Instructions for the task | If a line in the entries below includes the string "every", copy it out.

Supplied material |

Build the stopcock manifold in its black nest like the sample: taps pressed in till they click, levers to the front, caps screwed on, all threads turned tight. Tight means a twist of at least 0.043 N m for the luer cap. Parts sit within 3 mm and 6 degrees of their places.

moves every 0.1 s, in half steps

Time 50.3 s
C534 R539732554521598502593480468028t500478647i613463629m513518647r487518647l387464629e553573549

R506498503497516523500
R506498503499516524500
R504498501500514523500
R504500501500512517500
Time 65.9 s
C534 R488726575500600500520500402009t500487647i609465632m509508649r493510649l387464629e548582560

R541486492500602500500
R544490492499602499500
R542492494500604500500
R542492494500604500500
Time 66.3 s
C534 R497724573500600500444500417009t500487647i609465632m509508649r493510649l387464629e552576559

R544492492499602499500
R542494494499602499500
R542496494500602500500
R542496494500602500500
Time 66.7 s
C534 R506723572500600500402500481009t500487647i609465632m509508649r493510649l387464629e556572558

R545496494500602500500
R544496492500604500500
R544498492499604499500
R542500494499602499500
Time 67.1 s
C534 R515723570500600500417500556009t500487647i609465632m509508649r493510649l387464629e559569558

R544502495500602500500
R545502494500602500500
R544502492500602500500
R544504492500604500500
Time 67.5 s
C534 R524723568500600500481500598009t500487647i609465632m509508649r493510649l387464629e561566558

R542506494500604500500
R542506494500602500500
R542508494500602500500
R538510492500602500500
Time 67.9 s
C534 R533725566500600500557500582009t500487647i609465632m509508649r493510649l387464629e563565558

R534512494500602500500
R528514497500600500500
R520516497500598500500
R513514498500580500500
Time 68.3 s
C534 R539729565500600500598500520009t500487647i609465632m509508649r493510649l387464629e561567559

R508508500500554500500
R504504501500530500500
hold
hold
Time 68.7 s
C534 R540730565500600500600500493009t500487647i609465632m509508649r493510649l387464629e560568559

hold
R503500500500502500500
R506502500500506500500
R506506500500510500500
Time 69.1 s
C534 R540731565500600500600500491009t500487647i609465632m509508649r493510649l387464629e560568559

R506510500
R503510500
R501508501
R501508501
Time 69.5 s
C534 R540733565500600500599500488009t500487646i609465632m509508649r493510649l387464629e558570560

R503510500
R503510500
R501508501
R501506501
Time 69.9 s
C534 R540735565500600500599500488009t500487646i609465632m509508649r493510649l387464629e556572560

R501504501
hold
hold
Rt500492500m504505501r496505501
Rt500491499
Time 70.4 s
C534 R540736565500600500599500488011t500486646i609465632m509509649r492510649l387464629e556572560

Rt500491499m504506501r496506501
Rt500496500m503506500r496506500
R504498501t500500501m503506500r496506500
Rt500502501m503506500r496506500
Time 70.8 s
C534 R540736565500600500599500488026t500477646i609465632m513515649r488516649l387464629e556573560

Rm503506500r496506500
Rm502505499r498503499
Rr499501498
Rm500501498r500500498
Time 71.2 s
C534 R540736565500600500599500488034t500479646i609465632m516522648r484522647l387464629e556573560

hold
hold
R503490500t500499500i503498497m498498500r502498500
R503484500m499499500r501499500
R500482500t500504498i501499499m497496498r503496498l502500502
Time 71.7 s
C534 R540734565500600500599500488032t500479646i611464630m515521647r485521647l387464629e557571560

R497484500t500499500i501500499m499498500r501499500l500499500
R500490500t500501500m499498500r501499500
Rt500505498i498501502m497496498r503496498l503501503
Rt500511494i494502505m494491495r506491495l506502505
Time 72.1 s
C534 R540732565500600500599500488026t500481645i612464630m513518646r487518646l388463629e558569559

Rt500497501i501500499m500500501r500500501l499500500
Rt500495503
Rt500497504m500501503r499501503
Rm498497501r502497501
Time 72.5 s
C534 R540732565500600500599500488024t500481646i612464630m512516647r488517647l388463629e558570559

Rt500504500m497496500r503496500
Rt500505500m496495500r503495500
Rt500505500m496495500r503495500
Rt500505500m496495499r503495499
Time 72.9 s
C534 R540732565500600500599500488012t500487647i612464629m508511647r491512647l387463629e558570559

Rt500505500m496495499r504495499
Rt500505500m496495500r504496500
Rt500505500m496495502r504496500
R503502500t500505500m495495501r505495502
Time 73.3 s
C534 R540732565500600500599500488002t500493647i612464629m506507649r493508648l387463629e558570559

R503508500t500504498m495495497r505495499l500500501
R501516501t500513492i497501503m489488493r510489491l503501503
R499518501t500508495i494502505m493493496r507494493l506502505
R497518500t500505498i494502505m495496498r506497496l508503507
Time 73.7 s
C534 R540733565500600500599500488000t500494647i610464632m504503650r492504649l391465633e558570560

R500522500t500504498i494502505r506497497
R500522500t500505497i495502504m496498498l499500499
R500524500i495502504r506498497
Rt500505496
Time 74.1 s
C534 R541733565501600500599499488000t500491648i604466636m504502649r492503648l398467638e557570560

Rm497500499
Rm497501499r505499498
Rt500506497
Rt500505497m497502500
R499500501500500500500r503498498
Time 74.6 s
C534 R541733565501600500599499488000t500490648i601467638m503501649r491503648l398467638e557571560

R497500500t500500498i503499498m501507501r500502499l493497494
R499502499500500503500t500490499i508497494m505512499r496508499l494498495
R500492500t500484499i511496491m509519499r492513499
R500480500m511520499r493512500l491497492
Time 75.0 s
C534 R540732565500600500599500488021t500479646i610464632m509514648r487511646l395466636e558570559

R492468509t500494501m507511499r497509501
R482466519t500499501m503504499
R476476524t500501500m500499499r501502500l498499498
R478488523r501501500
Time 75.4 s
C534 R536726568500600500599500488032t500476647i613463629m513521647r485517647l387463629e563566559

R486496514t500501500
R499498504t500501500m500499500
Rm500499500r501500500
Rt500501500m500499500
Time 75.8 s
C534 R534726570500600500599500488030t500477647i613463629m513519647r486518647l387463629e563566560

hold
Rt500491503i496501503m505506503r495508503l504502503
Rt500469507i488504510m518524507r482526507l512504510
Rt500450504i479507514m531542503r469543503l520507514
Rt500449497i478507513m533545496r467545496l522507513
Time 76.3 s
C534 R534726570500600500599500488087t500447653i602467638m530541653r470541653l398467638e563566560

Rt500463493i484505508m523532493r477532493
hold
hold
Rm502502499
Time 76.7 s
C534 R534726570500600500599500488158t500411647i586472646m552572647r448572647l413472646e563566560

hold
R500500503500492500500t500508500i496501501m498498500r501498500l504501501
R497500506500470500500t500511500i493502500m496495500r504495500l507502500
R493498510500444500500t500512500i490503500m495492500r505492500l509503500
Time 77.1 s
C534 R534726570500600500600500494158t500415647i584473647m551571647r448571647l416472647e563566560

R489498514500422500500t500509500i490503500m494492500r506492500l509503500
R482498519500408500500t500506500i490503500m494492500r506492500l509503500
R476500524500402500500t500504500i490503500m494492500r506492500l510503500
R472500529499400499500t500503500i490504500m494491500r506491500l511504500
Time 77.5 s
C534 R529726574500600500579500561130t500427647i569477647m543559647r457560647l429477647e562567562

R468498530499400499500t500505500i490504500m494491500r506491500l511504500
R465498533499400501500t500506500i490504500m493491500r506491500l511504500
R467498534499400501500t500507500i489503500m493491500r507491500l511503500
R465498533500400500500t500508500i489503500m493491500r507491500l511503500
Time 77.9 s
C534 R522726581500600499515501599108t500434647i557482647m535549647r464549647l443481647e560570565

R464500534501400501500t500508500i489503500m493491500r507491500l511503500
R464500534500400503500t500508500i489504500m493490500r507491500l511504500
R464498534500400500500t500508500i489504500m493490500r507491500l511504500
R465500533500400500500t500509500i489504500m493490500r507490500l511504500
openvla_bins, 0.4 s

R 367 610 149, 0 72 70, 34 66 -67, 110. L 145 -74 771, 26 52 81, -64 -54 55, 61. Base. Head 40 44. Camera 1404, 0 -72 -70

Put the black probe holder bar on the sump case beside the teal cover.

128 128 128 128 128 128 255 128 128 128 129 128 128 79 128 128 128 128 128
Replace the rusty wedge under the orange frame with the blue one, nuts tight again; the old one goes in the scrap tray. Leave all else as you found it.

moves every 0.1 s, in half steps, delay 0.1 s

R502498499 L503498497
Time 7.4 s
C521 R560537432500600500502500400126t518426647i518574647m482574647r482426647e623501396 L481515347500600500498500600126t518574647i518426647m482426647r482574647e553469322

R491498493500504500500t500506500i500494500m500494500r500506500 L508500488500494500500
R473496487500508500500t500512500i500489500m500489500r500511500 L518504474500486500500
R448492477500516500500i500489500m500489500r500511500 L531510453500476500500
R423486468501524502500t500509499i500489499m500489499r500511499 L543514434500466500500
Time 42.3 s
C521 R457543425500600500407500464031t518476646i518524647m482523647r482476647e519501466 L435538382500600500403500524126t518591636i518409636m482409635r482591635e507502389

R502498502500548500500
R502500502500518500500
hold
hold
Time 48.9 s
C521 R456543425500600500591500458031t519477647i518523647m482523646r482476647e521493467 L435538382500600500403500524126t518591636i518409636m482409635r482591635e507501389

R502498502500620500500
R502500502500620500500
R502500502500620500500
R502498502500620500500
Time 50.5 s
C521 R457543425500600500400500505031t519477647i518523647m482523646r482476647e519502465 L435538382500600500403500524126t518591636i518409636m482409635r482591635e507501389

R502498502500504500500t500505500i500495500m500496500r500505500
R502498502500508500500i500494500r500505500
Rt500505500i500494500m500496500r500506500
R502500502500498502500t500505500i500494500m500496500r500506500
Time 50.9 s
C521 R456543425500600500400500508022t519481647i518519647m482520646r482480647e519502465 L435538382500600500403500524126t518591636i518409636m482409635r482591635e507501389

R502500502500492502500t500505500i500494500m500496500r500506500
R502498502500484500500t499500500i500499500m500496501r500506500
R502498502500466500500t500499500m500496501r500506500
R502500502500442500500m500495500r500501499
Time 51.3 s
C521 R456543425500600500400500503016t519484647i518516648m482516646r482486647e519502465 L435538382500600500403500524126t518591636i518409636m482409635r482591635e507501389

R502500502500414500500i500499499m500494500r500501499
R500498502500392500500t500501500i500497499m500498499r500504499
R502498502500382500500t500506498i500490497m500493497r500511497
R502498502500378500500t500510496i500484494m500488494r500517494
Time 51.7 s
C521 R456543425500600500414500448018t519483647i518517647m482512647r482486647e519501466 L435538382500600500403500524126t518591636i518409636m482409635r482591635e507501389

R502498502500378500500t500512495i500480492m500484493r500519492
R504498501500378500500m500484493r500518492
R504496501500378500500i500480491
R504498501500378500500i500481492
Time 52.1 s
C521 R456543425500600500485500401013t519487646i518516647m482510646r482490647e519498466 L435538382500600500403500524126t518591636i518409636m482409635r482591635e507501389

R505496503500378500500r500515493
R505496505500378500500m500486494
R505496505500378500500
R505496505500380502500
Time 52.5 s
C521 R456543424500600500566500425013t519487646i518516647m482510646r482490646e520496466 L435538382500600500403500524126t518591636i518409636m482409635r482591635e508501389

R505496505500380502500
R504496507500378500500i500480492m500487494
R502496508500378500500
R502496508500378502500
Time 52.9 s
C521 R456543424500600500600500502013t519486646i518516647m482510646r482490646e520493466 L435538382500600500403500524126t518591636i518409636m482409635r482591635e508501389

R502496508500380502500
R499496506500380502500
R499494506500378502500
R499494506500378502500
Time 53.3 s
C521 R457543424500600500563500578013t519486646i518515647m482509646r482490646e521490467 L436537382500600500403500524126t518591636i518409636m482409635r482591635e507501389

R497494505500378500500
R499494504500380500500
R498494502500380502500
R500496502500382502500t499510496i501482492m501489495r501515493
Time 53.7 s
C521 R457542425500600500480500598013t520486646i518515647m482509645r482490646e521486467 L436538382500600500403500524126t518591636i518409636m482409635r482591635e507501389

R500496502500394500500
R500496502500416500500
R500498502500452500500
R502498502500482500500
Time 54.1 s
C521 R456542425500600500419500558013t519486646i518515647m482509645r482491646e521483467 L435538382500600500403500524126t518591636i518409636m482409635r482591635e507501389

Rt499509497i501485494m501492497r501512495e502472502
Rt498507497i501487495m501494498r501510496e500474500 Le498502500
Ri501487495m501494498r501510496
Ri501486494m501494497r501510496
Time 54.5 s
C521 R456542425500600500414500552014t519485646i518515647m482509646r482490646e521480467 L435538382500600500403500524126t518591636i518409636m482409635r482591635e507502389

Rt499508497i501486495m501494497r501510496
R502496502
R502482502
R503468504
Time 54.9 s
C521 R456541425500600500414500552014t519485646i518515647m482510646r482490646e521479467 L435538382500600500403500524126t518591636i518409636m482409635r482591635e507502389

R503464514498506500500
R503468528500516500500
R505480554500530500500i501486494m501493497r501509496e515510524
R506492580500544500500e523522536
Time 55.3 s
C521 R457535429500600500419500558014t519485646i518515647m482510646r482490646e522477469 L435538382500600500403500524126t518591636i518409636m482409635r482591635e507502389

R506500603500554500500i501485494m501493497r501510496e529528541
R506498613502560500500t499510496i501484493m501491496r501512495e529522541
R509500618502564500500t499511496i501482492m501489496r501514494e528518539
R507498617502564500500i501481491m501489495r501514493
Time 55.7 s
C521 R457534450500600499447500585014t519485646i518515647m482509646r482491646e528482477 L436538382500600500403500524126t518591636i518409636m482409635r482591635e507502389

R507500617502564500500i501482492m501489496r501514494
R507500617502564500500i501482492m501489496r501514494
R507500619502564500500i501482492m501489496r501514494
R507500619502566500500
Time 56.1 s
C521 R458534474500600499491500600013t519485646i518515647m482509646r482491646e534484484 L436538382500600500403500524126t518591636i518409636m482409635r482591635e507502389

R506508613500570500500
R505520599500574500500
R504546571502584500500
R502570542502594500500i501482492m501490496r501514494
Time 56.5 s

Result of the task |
moves every 0.1 s, in half steps
moves every 0.1 s, in half steps, delay 0.1 s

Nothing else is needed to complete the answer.